In reading this back it did highlight a few things that when I'm pain, I get judgemental. I know usually I'm not alone. I have a great support network around me. When I'm in pain I need extra TLC. Some people I need to stay away from when I'm in pain mode. My pain truth is not the complete truth but that is ok. It's still a part of me that needs expressing. Also, I realised I was judgemental to myself. A reaction reading this back was, does this sound like a pity party, a poor me type of thing? Well, hell Amerdeep. Who cares really?! If it's a pity party I deserve it, for the amount of pain I can feel. My pain deserves to be heard, whatever it has to say. Sometimes it says it's not fair and that's ok because it isn't. Embracing all parts of ourselves is healthy. It's important to be honest with ourselves about why we feel what we feel on these days. Usually there is a lot we can learn from themselves, when we go digging in our own hearts. I learnt I need different things when I'm pain and even need to be around different people. If a person can't be compassionate to me when I'm like this, I stay away from those people.

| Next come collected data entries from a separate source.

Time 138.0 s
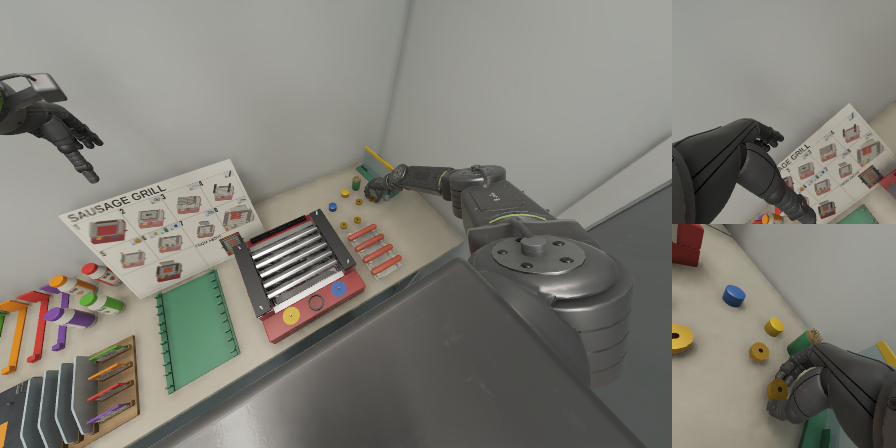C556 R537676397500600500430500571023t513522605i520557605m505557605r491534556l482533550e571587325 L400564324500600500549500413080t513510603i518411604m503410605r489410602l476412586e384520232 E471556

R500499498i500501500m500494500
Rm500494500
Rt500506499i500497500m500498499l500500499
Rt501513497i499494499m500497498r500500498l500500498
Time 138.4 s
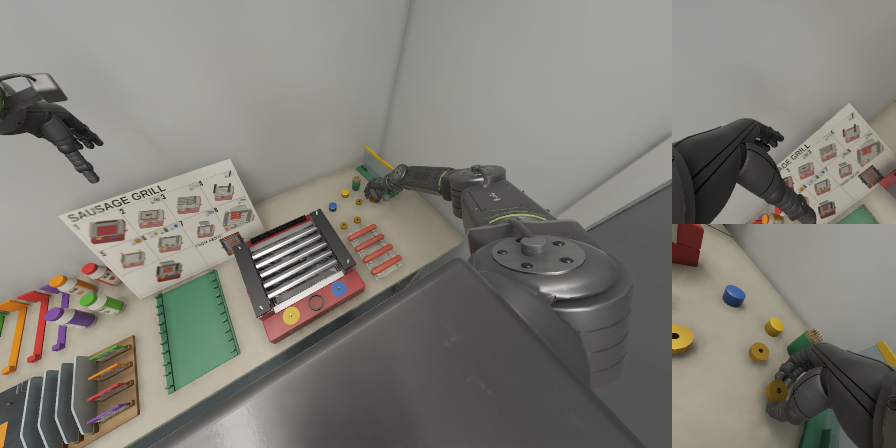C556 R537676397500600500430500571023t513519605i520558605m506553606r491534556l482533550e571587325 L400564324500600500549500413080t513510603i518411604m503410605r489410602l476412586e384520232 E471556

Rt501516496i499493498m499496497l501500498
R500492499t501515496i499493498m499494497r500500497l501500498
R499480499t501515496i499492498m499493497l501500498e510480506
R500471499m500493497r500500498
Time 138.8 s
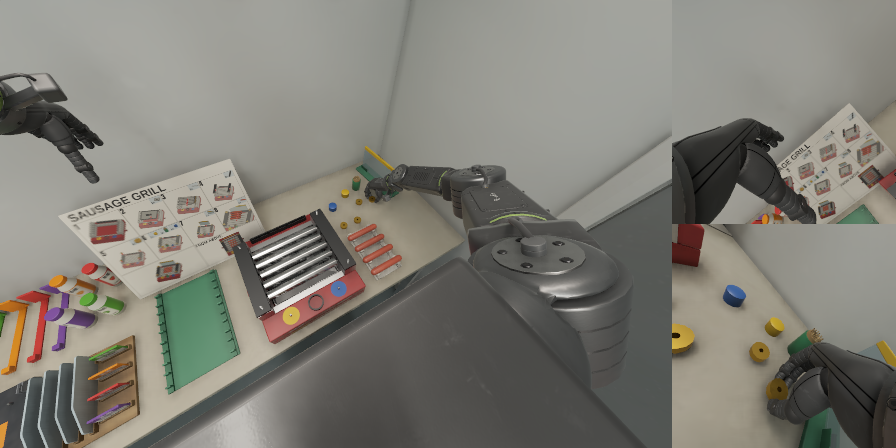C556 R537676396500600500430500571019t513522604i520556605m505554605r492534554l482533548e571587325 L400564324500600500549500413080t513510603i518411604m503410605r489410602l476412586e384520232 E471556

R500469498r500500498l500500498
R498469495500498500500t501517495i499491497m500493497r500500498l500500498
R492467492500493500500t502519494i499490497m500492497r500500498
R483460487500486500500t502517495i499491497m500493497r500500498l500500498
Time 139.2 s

I know who they are. I try to give myself space from things that aggravate me and that normally one can cope with in life. I guess the actual question is, why do I have things in my life that aggravate me, but I put up with normally? When I'm in pain I can't tolerate it. A wise person said, those people are your teachers, your triggers. Or how about just removing them from your life period? Hmmm a question to debate for another day. Certainly taking people out of one’s life needs to be done with care and tact. Almost like removing a painful tooth. Hurts when it’s being done, better when it’s out but healing time is needed. Best done with skill. In any case not something I can ponder on a pain day. Folks, my brain works too fast as you’ve probably gathered! I just know that some of the things that annoy us can't be removed at a snap of the fingers. In any case, if this post does resonate with you in any way, is there a way you can give your pain space to be heard? Is there a way be to gentler with yourself on those lonely, pain days?